For more information, the JAIDA website offers resources like the API Documentation. The AIDA Manual describes both the Java and C++ versons of the libraries and can act as a general tutoral for the library. Other resources include a page on JAIDA Fit Methods and the Release Notes, which include a number of userful items such as a sample program showing how to add the JAIDA plotter to an application program. (We followed this approach in PolyFitJAIDAApp.) The AIDA Discussion Forum can help with questions you have about particular difficulties with the code.

In the PolyFitJAIDAApp program, several instance variables for JAIDA objects are listed at the top of the class description file. At the bottom of the file, the main() method creates an instance of the class, which is a JPanel subclass that will be added to a JFrame. The constructor invokes the init() method, which does the work of building the interface.

JAIDA Setup in init()

The init() method starts by creating several object factories:

    // Create the JAIDA factory objects
    fAnalFactory           = IAnalysisFactory.create ();
    ITree tree             = fAnalFactory.createTreeFactory ().create ();
    fDpsFactory            = fAnalFactory.createDataPointSetFactory (tree);
    IHistogramFactory hf   = fAnalFactory.createHistogramFactory (tree);
    IFunctionFactory funcF = fAnalFactory.createFunctionFactory (tree);
    IFitFactory       fitF = fAnalFactory.createFitFactory ();

A factory refers to a static method that returns an instance of a class that you do not create directly with a constructor. This can be very convenient design pattern when there are setup parameters, such as those that vary with the platform, that are of no interest to the user of the object. The factory takes care of all the details of making the object and you simply start using the object after getting it from the factory.

The JAIDA framework relies completely on factories for creating objects. As shown by the JAIDA API, the library consists only of interfaces. So factories are the only way to instantiate objects that implement these interfaces.

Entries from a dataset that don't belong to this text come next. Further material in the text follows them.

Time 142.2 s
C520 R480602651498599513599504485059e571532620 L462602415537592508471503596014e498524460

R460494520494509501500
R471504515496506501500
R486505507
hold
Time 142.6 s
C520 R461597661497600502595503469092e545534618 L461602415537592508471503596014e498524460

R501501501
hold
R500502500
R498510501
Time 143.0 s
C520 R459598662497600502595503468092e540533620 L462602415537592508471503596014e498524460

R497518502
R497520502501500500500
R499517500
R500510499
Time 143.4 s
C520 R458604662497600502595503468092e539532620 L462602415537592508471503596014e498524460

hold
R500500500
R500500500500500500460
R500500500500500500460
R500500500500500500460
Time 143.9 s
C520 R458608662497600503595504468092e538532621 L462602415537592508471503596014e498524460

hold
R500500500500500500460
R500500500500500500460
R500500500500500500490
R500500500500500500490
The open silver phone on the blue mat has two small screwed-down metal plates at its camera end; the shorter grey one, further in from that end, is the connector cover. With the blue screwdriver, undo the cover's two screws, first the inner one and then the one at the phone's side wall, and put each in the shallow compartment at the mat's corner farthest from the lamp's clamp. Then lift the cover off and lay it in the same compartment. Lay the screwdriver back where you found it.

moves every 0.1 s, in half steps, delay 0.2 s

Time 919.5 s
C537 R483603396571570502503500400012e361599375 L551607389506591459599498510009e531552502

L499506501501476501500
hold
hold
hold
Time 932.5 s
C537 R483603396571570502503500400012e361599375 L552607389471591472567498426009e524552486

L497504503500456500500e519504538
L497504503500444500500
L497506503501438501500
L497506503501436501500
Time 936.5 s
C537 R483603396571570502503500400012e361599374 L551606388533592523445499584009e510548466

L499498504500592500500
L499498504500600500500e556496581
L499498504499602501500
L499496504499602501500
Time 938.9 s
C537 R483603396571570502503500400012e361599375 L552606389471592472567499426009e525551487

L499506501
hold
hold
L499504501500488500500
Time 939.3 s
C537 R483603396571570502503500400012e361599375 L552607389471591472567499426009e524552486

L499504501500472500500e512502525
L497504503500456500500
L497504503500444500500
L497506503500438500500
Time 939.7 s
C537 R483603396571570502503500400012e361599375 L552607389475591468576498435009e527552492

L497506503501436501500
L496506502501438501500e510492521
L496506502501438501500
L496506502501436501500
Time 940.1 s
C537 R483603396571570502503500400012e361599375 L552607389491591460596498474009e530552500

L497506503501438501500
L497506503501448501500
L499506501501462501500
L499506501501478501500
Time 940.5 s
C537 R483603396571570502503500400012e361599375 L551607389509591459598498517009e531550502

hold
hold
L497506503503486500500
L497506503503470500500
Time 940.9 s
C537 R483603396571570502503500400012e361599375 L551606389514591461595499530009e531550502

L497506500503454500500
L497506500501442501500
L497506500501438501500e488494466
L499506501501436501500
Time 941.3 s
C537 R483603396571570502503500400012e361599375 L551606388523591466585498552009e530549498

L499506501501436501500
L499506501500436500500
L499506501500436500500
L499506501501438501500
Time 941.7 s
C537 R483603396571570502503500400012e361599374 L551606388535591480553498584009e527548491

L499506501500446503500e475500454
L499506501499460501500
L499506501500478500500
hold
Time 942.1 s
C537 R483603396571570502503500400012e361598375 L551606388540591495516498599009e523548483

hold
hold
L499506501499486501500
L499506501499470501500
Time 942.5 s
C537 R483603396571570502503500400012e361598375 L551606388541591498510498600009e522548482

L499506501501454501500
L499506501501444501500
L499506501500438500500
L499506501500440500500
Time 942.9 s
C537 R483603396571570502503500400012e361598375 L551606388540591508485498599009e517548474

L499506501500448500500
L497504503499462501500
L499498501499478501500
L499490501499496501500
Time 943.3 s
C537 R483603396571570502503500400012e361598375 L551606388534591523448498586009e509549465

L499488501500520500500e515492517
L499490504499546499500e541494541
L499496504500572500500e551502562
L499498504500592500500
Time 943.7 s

The JAIDA software lets you organize your analysis data, plots, and histograms via a directory-style tree structure. Other than in the above factory object section, we don't take deal with the tree capability in the demo program here. However, it can be of great importance when handling the complexities of many different data sets and the histograms and plots for each. The JAS3 demo program shown here, for example,

displays the tree hierarchy of data and plots in the left frame of the program. The currently selected plot is displayed in the frame on the right.

So getting back to PolyFitJAIDAApp, we have created our factories and so in the next code lines,

    // Create a fitter
    fFitter  = fitF.createFitter ("Chi2","jminuit","noClone=true");
    fFitData = fitF.createFitData ();

we create an instance of the IFitter tool for doing our point and distribution fits. The arguments to the factory method tell it to use the JMinuit code for the fitting and to use the CHI2 minimization technique. (See the the Release Notes for a list of fitting techniques available in JMinuit.) The third argument is a technical detail that tells the fitter not to create an internal copy of of the fitted plot.

The IFitData object provides the data that the fitter will actually work on. It serves as an intermediate buffer that allows the fitter to work on a a standard data format regardless of the type of plot or histogram the data comes from.

Our own raw data points (the ones we will fit a polynomial to) must be placed into a IDataPointSet object for 2 dimensional data:

    // Create a two dimensional IDataPointSet.
    fDps2D = fDpsFactory.create ("dps2D","two dimensional IDataPointSet",2);

JAIDA allows for you to create a custom function to use for plotting and fitting:

    //Create a 1d second order polynomial
    fP2Func =
      funcF.createFunctionFromScript ("p2", 1, "a+b*x[0]+c*x[0]*x[0]",
                                      "a,b,c", "", null);

You will be able to access the three parameters of the polynomial via the names - a,b, and c. The function is named "p2".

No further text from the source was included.